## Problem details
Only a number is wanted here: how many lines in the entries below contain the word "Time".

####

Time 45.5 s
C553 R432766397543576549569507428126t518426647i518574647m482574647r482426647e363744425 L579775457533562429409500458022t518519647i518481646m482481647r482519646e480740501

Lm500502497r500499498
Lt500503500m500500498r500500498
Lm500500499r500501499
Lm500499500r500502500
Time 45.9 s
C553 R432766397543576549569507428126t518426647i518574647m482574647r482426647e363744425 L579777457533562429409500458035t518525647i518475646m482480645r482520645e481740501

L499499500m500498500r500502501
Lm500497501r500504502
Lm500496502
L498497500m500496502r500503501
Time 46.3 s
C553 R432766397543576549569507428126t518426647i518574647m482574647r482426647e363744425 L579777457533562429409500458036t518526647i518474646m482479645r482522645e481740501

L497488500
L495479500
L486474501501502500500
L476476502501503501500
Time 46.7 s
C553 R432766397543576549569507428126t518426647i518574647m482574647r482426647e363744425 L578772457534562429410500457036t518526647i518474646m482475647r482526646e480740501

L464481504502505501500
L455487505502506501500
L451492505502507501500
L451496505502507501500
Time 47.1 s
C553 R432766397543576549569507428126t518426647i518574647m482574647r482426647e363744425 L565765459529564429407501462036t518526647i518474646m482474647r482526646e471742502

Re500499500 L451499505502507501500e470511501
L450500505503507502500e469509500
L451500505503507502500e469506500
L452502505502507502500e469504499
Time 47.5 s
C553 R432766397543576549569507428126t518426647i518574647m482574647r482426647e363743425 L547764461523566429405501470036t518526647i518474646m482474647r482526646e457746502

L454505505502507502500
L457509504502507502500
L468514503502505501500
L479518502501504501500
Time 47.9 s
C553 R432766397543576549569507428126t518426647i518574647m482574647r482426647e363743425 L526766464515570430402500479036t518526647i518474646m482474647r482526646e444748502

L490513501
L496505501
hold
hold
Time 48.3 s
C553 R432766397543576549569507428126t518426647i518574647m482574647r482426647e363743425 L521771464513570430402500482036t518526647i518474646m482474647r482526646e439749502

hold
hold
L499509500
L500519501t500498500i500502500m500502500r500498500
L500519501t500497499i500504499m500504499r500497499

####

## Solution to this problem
8